Dane hoped that he would have a chance to partake in the festivities this year. A breeze coasted inland from the west and ruffled his hair as it passed. The wind carried with it the scent of freshly baked bread touched with the slightest hint of cinnamon. A smile spread across his face and his mouth began to water as he thought about all the wonderful food the villagers prepared. It seemed like the bakers of Tran always put in extra effort around the time of the festival, just to make sure that everything tasted that much better.
He thought about spending some time wandering the bazaar and looking at the goods brought in from travelers. There were always a lot of interesting things to see, as people came from as far away as Sanctuary and the minotaur city of Valar to sell their wares. If Dane could imagine it, it was available at the marketplace below.

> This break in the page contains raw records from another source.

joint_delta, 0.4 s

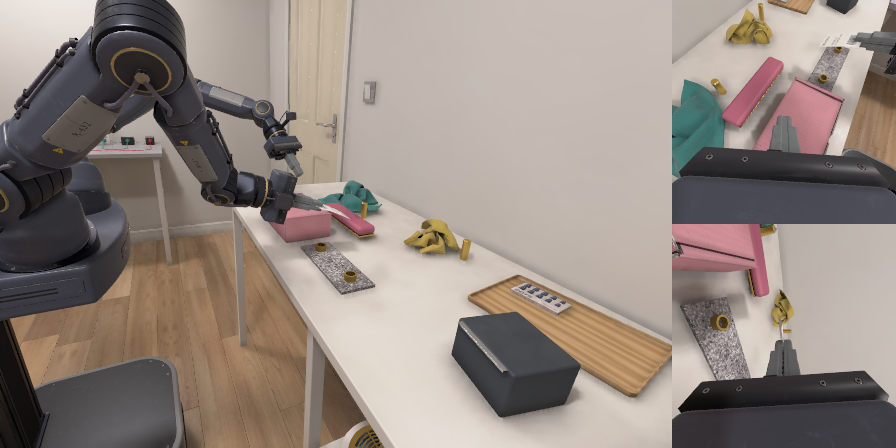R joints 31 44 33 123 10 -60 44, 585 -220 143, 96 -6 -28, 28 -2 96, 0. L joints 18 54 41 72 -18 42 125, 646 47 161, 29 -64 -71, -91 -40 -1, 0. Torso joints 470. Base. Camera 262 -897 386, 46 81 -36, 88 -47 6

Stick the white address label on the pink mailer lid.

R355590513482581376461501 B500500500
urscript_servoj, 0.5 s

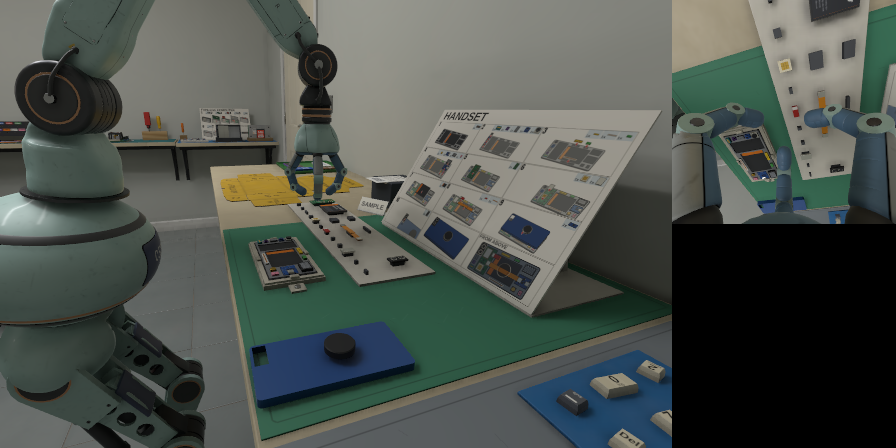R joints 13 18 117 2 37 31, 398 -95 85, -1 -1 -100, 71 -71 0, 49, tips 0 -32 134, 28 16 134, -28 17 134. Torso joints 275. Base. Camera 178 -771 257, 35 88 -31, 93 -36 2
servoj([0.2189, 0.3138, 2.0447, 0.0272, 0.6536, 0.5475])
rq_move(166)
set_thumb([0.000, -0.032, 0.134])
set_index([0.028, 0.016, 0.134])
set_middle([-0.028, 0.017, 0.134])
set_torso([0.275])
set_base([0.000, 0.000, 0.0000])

Memories of the previous year’s festival filled his mind. Dane could see clearly the countless weapons forged with care that gleamed in the sunlight. Fine clothing and more practical attire was in abundance due to the large number of tailors in the region. Cloth was folded neatly in colorful piles that had drawn his attention. There was even a small selection of magical items and strong-smelling concoctions that Dane could hardly begin to fathom what they were capable of.
His smile grew wider, and he stood for a moment more in silence before his thoughts were interrupted by the creak of a wagon coming from behind him.
“Stop day dreaming, boy.”
Dane’s shoulders slumped and his smile faded.
“We’ve got work to do.” His father Jonathan said. His brow was furrowed as he glared at Dane.
Jon was a short and graying old man. He hobbled up beside Dane while pulling a wagon behind him. It was filled over the top with a pile of animal hides, each having been prepared by the man’s expert hands with care. Dane hadn’t been allowed anywhere near them when Jon had been cleaning and skinning them. His father feared that the boy’s inexperienced hands would only ruin them and make them worthless for selling.
“I know, father,” Dane said. He let out a sigh. Every year it was the same thing. He never got to have any fun. He expected that just like at previous festivals, he would be stuck sitting with his father and helping maintain the stall they had rented.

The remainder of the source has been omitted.